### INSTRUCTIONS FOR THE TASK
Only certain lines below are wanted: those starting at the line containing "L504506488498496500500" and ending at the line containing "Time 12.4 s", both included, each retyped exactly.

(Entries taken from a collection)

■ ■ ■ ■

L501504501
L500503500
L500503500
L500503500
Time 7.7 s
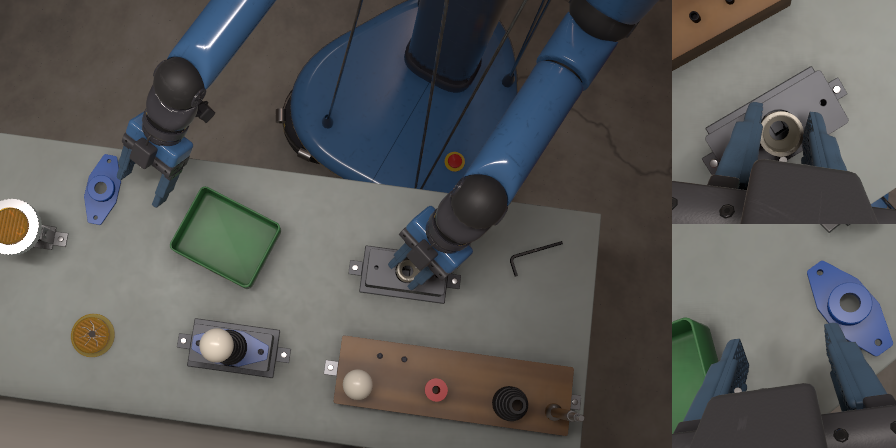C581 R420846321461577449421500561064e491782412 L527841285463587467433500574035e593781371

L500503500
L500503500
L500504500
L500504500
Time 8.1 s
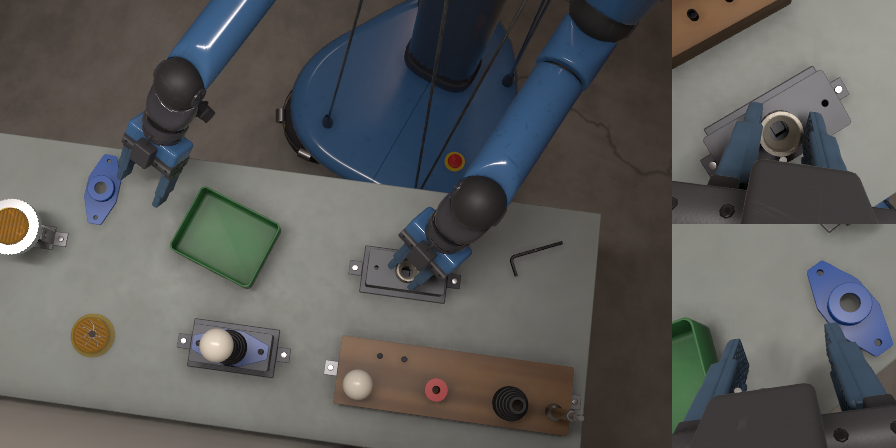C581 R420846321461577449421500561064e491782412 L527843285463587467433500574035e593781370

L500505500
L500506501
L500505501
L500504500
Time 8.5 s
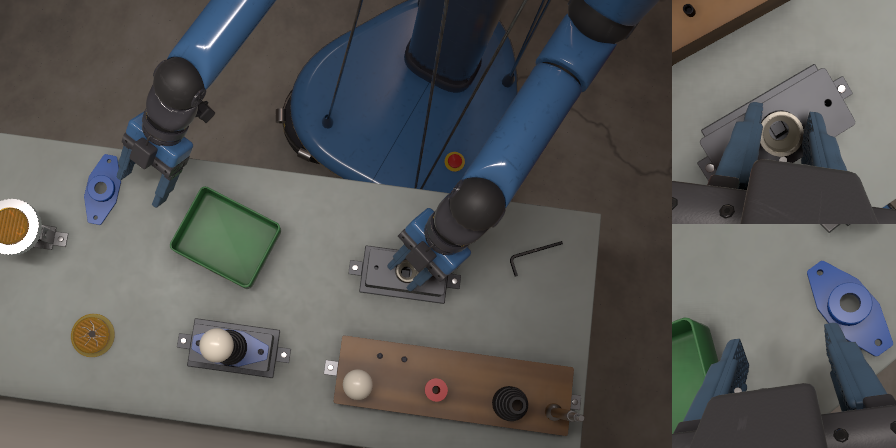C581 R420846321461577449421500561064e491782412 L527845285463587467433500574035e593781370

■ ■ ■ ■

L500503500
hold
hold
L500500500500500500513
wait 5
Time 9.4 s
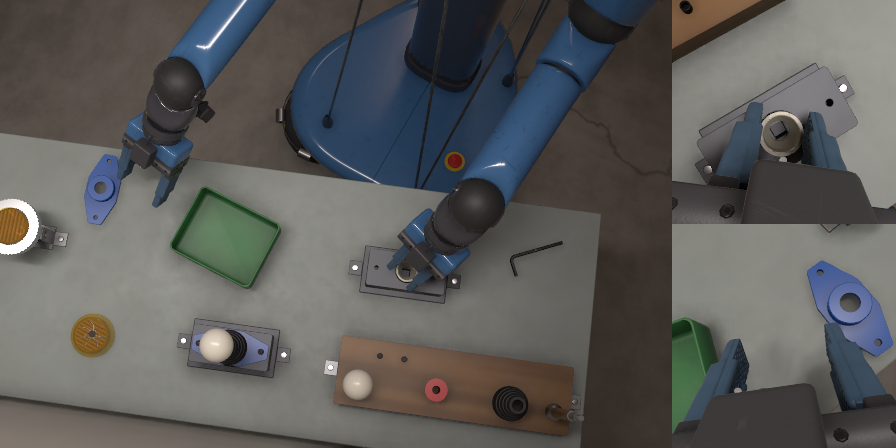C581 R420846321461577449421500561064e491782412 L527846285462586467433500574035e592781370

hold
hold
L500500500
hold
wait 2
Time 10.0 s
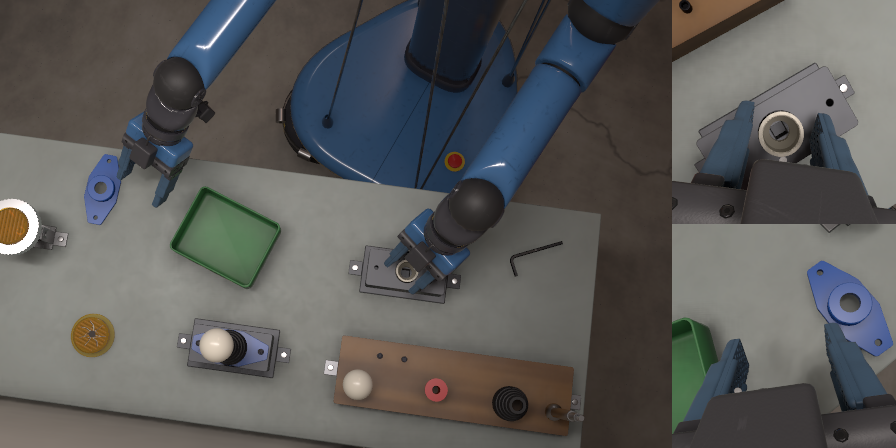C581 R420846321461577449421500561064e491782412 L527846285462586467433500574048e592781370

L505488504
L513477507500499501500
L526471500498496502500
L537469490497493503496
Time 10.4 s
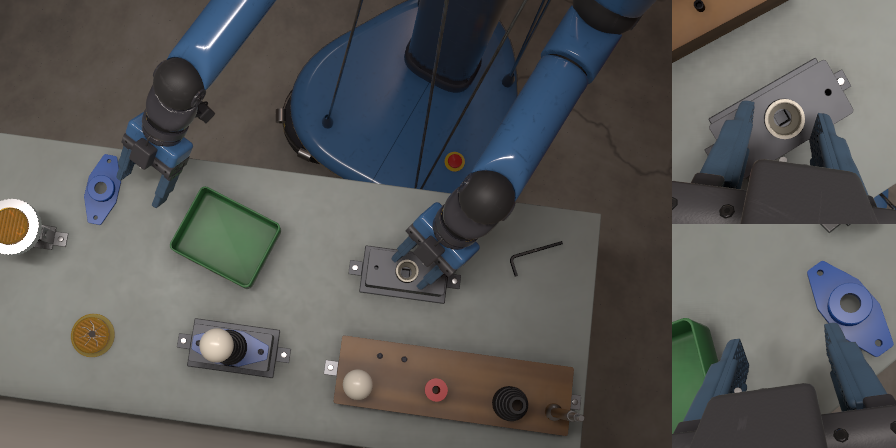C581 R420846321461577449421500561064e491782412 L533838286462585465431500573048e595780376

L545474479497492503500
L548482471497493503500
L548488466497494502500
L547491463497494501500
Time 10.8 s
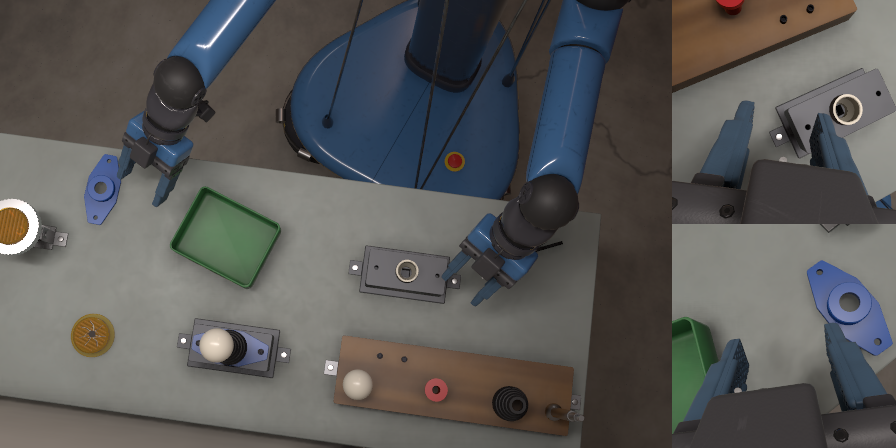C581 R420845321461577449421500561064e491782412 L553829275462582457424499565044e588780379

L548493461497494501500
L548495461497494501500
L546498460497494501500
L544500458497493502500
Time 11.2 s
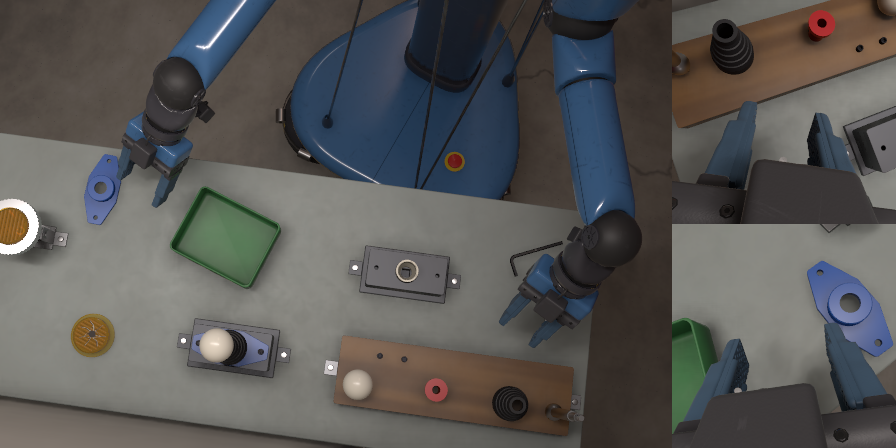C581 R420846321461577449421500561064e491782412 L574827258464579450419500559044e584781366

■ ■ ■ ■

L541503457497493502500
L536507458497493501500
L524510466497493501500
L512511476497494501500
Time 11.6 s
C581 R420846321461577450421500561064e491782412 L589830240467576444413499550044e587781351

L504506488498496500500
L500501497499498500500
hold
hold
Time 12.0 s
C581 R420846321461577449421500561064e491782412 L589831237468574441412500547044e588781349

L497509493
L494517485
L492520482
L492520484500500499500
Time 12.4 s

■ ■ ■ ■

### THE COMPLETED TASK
L504506488498496500500
L500501497499498500500
hold
hold
Time 12.0 s
C581 R420846321461577449421500561064e491782412 L589831237468574441412500547044e588781349

L497509493
L494517485
L492520482
L492520484500500499500
Time 12.4 s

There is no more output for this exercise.